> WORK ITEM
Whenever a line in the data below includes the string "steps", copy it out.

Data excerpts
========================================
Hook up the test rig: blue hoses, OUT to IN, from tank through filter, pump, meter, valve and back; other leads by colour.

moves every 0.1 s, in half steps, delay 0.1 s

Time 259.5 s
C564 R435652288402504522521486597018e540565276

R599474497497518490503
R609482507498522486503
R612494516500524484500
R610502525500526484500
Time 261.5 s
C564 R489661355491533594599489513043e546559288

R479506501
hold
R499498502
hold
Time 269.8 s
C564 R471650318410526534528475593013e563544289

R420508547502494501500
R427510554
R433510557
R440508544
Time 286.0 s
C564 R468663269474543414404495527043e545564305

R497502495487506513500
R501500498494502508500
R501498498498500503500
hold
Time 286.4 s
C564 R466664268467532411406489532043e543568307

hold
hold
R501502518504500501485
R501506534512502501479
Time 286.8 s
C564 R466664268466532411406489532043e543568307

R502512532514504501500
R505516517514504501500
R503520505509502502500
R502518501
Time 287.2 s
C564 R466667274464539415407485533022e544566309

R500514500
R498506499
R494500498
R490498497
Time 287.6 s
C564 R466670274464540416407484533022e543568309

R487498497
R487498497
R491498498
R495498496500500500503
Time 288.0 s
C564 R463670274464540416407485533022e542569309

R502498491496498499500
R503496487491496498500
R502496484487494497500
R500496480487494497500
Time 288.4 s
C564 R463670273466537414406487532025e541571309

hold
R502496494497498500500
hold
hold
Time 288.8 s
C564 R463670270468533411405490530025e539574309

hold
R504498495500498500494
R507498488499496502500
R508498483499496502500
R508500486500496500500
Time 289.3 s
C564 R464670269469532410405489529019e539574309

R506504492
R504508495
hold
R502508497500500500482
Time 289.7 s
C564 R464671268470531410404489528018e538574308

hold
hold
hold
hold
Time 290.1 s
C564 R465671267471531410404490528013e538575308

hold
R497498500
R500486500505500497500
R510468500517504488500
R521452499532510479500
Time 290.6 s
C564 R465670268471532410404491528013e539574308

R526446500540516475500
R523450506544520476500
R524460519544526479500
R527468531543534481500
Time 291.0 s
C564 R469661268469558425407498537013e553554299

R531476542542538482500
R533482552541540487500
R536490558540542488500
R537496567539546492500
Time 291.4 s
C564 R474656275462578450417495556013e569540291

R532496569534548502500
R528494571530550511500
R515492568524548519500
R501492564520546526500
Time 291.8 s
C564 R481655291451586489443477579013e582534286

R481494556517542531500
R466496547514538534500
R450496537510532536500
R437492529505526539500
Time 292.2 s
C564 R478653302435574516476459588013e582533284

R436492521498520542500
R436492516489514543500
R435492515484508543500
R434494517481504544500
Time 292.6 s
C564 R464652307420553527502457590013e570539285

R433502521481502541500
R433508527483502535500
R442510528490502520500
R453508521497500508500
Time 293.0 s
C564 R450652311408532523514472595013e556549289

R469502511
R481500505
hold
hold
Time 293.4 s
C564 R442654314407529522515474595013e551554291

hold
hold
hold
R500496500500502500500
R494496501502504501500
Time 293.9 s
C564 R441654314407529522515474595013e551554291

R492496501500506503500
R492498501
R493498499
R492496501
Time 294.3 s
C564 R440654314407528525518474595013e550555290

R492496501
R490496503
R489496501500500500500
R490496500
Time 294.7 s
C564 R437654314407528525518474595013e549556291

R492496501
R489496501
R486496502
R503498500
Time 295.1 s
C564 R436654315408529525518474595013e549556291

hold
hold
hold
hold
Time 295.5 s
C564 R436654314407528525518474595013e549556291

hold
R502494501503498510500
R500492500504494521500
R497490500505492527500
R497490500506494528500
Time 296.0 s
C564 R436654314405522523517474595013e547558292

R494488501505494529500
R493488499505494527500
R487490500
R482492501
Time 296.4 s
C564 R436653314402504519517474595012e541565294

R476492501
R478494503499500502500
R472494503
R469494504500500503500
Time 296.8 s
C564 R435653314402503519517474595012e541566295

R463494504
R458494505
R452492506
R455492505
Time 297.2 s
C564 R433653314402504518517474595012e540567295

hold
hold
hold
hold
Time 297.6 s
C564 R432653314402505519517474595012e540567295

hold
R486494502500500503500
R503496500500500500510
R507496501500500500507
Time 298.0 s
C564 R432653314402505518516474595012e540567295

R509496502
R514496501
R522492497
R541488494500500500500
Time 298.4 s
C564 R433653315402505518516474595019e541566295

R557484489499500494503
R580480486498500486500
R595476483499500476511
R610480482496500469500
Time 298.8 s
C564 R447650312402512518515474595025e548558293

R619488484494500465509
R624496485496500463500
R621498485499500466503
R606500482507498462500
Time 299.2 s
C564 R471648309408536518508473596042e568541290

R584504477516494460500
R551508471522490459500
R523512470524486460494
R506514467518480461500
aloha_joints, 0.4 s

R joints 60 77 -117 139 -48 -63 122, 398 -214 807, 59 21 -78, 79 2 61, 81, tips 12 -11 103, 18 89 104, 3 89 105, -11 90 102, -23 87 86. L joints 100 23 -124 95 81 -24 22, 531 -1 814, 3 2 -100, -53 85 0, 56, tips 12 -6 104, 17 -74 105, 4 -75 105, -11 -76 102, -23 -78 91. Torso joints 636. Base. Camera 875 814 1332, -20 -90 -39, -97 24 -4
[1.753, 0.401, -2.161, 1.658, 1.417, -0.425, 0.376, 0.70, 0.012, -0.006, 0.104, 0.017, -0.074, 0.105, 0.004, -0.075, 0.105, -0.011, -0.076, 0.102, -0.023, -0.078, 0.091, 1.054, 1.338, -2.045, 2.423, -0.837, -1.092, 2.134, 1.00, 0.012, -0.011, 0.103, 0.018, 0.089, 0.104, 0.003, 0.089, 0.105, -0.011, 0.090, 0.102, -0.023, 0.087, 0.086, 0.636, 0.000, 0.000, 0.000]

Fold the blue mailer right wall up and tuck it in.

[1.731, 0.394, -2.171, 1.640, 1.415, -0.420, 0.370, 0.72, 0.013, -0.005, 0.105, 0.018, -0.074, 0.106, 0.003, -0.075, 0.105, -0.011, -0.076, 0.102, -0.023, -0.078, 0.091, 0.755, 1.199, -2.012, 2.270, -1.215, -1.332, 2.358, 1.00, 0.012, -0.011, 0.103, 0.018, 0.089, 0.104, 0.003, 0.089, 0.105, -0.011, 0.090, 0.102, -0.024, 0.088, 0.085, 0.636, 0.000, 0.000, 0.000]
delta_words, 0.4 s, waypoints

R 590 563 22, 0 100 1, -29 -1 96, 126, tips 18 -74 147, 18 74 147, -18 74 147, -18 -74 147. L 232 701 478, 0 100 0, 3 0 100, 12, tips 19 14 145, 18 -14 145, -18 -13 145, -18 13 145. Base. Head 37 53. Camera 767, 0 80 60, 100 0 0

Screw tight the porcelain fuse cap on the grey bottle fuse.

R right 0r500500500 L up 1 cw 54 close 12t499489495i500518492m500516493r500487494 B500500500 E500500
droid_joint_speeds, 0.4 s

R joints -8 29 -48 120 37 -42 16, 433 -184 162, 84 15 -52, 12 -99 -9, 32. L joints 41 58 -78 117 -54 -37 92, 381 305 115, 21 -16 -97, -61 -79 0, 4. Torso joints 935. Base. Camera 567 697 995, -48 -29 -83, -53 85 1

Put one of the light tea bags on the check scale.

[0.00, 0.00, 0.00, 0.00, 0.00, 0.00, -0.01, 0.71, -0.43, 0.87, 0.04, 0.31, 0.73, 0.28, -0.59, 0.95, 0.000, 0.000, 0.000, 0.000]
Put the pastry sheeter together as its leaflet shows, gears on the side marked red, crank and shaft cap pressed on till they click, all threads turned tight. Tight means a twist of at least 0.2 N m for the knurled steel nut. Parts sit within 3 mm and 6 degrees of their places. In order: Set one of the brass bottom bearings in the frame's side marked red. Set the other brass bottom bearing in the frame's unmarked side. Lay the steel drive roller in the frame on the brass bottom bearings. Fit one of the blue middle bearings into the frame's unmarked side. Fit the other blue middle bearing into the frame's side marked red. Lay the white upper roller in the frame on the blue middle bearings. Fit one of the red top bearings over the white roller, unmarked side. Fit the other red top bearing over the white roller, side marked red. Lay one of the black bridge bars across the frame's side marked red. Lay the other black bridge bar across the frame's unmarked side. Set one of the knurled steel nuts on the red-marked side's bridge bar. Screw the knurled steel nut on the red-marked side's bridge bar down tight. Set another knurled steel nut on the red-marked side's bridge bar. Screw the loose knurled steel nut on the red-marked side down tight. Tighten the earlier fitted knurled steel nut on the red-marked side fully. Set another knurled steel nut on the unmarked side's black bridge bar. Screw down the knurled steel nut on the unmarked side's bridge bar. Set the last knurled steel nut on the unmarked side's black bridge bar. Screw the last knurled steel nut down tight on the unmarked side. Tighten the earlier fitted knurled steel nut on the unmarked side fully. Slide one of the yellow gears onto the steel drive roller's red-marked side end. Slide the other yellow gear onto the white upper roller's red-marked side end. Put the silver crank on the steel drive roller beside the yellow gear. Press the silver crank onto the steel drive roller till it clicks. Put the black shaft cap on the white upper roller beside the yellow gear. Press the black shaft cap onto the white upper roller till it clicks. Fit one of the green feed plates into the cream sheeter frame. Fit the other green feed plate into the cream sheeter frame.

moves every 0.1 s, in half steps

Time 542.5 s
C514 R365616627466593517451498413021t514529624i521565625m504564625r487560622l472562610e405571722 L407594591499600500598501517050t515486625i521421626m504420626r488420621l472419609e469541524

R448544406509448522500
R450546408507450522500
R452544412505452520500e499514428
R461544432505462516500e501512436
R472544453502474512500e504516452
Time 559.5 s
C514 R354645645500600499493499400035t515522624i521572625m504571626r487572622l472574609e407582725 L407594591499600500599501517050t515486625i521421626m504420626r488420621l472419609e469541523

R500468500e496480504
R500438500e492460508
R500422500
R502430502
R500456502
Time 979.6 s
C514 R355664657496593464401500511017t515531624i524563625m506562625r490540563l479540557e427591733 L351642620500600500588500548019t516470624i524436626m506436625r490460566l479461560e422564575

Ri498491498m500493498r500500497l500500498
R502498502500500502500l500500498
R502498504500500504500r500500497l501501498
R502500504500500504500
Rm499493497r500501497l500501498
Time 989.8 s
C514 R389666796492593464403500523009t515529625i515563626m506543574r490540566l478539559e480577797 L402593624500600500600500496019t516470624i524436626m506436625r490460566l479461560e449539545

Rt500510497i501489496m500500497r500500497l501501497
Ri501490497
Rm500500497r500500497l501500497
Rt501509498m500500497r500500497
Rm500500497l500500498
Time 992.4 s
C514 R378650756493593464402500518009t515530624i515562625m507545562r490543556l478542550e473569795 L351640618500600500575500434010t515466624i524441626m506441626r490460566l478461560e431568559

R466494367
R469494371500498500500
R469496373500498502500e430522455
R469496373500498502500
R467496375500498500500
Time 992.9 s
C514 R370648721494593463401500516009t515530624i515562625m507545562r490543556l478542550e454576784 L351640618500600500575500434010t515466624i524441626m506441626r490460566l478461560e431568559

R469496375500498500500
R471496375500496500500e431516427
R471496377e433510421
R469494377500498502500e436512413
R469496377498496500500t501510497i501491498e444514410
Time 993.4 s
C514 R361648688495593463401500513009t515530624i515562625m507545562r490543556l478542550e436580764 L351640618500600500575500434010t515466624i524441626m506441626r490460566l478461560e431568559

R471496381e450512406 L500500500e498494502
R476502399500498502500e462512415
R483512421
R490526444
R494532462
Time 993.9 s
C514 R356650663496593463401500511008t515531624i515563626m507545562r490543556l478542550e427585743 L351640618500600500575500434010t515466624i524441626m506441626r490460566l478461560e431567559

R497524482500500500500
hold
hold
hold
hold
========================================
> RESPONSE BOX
moves every 0.1 s, in half steps, delay 0.1 s
moves every 0.1 s, in half steps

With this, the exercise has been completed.